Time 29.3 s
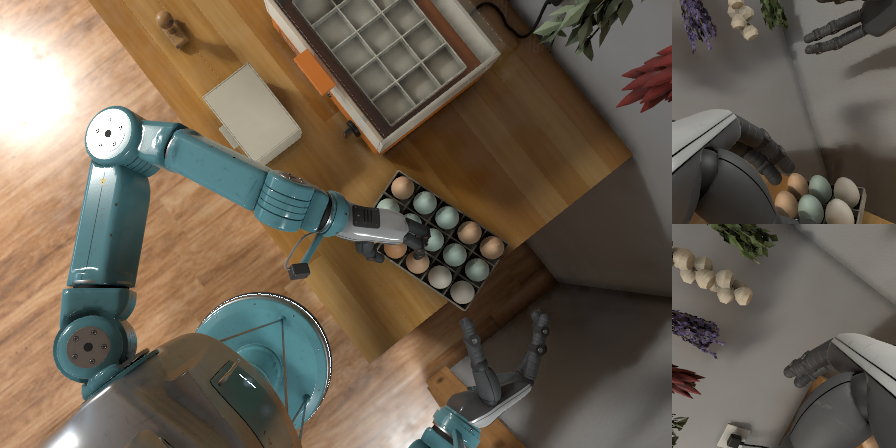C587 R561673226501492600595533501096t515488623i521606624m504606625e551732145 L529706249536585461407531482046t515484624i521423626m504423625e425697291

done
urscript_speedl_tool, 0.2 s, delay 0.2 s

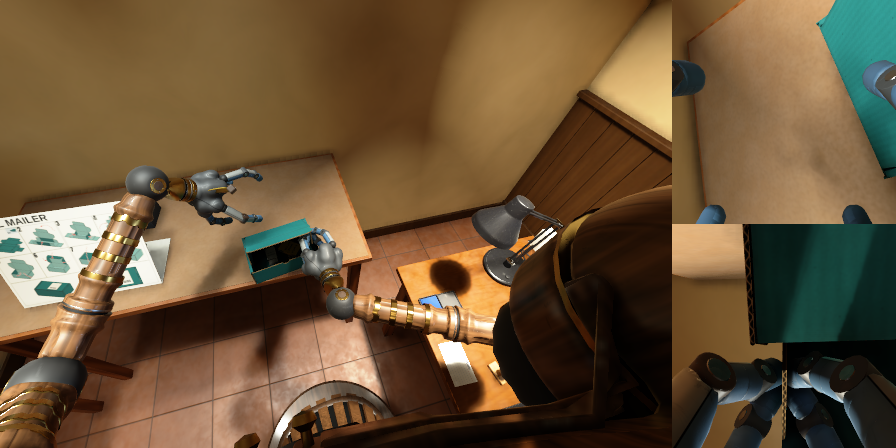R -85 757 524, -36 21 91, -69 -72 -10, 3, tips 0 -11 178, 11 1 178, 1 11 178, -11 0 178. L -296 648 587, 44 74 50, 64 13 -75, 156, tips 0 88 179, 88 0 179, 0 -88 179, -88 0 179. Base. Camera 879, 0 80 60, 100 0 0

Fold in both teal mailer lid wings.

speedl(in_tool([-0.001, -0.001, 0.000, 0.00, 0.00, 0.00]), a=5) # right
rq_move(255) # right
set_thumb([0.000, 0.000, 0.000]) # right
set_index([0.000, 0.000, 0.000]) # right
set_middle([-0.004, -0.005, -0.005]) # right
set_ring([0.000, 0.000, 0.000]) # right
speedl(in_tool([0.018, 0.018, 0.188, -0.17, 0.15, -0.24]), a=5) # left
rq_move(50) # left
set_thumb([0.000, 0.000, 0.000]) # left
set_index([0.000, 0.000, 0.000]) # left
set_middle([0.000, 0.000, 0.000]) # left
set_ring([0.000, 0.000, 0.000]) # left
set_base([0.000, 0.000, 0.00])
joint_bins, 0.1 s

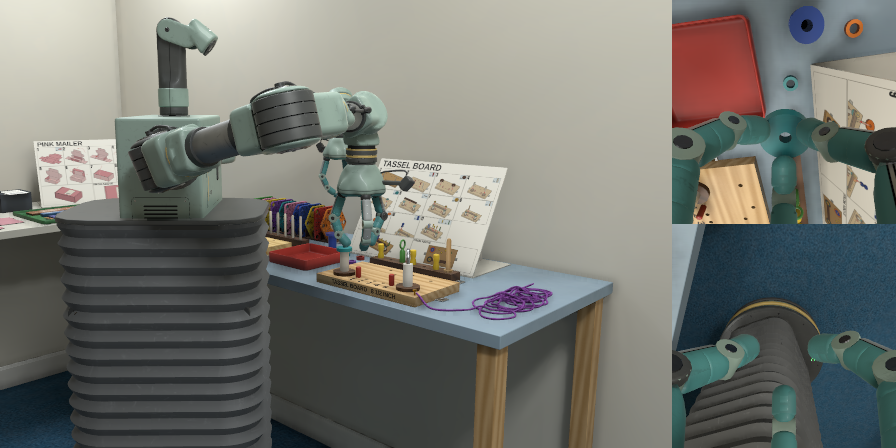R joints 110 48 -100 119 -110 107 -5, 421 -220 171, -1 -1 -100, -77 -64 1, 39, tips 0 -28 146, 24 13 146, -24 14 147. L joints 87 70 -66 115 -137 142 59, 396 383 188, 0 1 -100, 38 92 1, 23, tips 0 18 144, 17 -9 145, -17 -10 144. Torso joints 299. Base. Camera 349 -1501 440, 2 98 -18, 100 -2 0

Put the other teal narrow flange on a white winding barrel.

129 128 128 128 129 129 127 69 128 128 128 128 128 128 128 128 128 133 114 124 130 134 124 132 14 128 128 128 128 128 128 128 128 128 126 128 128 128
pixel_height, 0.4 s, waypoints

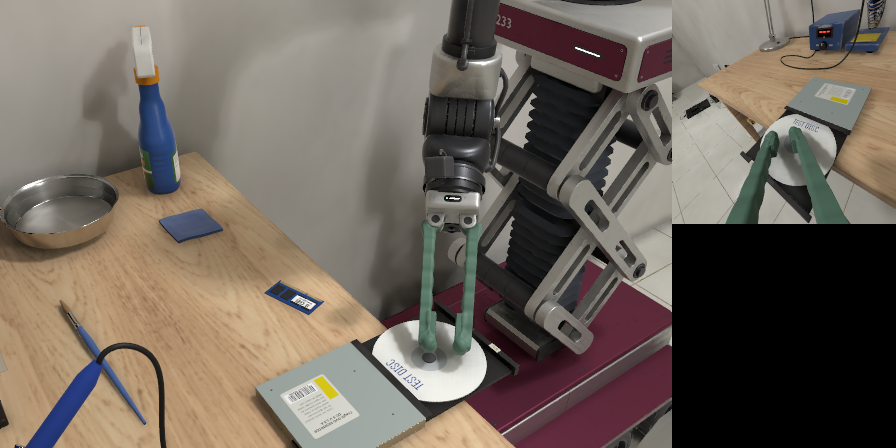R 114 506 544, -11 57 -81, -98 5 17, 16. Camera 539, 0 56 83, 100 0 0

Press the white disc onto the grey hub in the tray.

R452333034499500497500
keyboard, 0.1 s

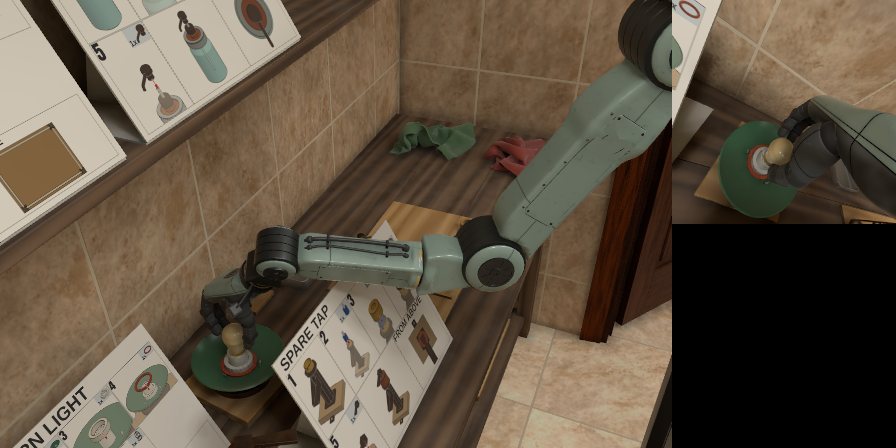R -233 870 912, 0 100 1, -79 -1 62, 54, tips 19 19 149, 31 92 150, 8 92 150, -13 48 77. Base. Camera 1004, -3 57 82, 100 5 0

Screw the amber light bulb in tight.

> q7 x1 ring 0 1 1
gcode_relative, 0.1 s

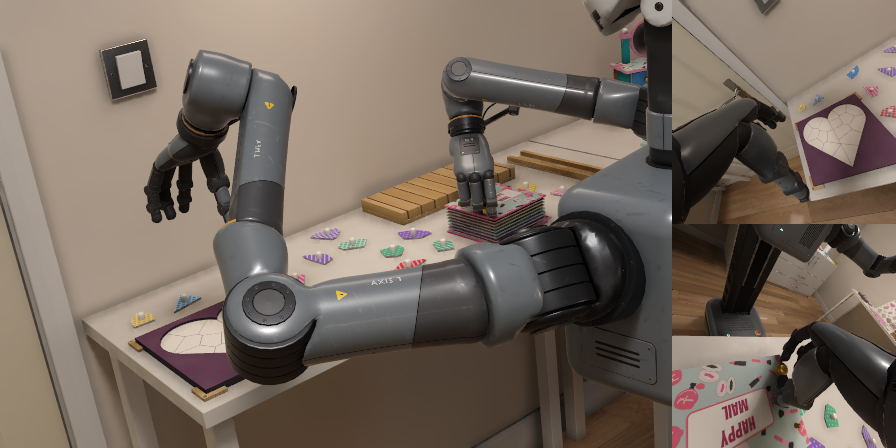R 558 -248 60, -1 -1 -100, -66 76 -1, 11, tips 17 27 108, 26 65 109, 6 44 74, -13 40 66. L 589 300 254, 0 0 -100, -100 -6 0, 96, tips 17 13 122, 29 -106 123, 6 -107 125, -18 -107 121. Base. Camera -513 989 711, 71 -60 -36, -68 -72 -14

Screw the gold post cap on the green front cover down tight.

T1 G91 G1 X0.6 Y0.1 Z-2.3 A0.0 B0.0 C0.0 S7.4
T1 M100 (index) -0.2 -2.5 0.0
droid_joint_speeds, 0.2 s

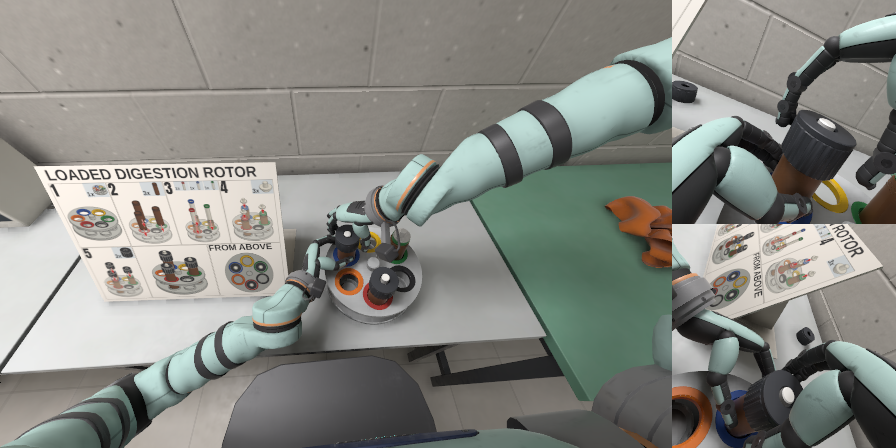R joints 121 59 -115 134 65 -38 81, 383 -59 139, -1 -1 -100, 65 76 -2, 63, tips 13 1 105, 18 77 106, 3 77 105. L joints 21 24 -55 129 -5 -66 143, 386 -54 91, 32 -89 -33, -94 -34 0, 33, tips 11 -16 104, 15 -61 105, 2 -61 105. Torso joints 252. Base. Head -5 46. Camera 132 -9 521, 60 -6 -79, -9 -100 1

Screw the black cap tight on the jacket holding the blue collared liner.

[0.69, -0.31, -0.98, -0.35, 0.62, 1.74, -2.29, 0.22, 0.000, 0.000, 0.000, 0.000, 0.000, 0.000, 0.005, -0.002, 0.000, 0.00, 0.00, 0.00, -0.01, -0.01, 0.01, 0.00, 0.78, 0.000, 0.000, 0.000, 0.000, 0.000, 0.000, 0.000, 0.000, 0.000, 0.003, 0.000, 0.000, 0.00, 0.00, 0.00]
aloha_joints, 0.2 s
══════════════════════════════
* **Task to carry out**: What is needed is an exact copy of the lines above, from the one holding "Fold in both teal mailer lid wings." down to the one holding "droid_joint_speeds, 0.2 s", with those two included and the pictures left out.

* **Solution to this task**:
Fold in both teal mailer lid wings.

speedl(in_tool([-0.001, -0.001, 0.000, 0.00, 0.00, 0.00]), a=5) # right
rq_move(255) # right
set_thumb([0.000, 0.000, 0.000]) # right
set_index([0.000, 0.000, 0.000]) # right
set_middle([-0.004, -0.005, -0.005]) # right
set_ring([0.000, 0.000, 0.000]) # right
speedl(in_tool([0.018, 0.018, 0.188, -0.17, 0.15, -0.24]), a=5) # left
rq_move(50) # left
set_thumb([0.000, 0.000, 0.000]) # left
set_index([0.000, 0.000, 0.000]) # left
set_middle([0.000, 0.000, 0.000]) # left
set_ring([0.000, 0.000, 0.000]) # left
set_base([0.000, 0.000, 0.00])
joint_bins, 0.1 s

R joints 110 48 -100 119 -110 107 -5, 421 -220 171, -1 -1 -100, -77 -64 1, 39, tips 0 -28 146, 24 13 146, -24 14 147. L joints 87 70 -66 115 -137 142 59, 396 383 188, 0 1 -100, 38 92 1, 23, tips 0 18 144, 17 -9 145, -17 -10 144. Torso joints 299. Base. Camera 349 -1501 440, 2 98 -18, 100 -2 0

Put the other teal narrow flange on a white winding barrel.

129 128 128 128 129 129 127 69 128 128 128 128 128 128 128 128 128 133 114 124 130 134 124 132 14 128 128 128 128 128 128 128 128 128 126 128 128 128
pixel_height, 0.4 s, waypoints

R 114 506 544, -11 57 -81, -98 5 17, 16. Camera 539, 0 56 83, 100 0 0

Press the white disc onto the grey hub in the tray.

R452333034499500497500
keyboard, 0.1 s

R -233 870 912, 0 100 1, -79 -1 62, 54, tips 19 19 149, 31 92 150, 8 92 150, -13 48 77. Base. Camera 1004, -3 57 82, 100 5 0

Screw the amber light bulb in tight.

> q7 x1 ring 0 1 1
gcode_relative, 0.1 s

R 558 -248 60, -1 -1 -100, -66 76 -1, 11, tips 17 27 108, 26 65 109, 6 44 74, -13 40 66. L 589 300 254, 0 0 -100, -100 -6 0, 96, tips 17 13 122, 29 -106 123, 6 -107 125, -18 -107 121. Base. Camera -513 989 711, 71 -60 -36, -68 -72 -14

Screw the gold post cap on the green front cover down tight.

T1 G91 G1 X0.6 Y0.1 Z-2.3 A0.0 B0.0 C0.0 S7.4
T1 M100 (index) -0.2 -2.5 0.0
droid_joint_speeds, 0.2 s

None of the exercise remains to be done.